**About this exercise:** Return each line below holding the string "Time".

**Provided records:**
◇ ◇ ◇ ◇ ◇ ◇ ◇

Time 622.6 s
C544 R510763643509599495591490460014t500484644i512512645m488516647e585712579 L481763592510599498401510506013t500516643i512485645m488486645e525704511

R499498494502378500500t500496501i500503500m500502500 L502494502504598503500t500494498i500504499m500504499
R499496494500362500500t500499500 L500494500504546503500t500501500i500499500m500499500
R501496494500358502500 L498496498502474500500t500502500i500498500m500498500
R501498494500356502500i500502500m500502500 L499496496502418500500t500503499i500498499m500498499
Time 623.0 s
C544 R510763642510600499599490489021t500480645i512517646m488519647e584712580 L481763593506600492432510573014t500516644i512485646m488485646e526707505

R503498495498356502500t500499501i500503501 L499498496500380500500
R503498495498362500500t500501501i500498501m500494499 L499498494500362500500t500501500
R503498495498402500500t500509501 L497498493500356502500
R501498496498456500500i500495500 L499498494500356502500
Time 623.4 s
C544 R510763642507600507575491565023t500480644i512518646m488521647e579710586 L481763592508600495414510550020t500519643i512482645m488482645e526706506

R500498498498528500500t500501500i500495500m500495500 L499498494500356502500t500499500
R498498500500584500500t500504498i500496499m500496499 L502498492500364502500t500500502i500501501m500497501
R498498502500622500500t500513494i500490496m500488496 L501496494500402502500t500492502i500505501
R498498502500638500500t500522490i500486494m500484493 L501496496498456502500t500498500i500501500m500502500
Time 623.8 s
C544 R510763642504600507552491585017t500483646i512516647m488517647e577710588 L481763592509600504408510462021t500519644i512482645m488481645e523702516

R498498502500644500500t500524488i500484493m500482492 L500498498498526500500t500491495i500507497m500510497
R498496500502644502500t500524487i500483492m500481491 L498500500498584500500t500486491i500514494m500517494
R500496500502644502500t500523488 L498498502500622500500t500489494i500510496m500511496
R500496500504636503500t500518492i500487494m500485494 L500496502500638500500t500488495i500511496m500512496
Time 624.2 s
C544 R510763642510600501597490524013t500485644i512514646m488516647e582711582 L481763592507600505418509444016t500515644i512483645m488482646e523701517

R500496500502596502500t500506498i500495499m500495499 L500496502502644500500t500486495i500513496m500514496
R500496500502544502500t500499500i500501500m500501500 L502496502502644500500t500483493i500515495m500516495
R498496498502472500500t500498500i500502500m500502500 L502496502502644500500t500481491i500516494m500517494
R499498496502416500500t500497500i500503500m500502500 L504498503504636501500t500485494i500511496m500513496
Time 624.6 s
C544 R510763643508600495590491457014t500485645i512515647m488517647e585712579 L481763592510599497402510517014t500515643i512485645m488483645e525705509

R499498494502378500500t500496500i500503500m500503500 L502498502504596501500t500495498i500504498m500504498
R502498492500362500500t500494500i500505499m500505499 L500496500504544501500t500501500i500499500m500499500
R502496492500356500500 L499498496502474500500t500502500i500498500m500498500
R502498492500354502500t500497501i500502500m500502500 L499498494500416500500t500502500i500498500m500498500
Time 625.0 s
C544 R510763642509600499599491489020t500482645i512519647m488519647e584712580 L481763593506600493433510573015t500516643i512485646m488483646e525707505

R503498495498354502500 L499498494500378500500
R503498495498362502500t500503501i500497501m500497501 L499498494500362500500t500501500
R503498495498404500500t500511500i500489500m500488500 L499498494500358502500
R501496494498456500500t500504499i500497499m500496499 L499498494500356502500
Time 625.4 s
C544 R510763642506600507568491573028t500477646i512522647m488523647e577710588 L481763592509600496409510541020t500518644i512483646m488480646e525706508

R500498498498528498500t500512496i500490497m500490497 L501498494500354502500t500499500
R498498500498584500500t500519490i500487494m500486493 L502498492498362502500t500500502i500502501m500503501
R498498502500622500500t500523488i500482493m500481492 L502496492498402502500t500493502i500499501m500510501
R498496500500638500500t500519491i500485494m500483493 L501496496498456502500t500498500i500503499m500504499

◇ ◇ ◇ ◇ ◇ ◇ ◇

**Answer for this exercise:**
Time 622.6 s
Time 623.0 s
Time 623.4 s
Time 623.8 s
Time 624.2 s
Time 624.6 s
Time 625.0 s
Time 625.4 s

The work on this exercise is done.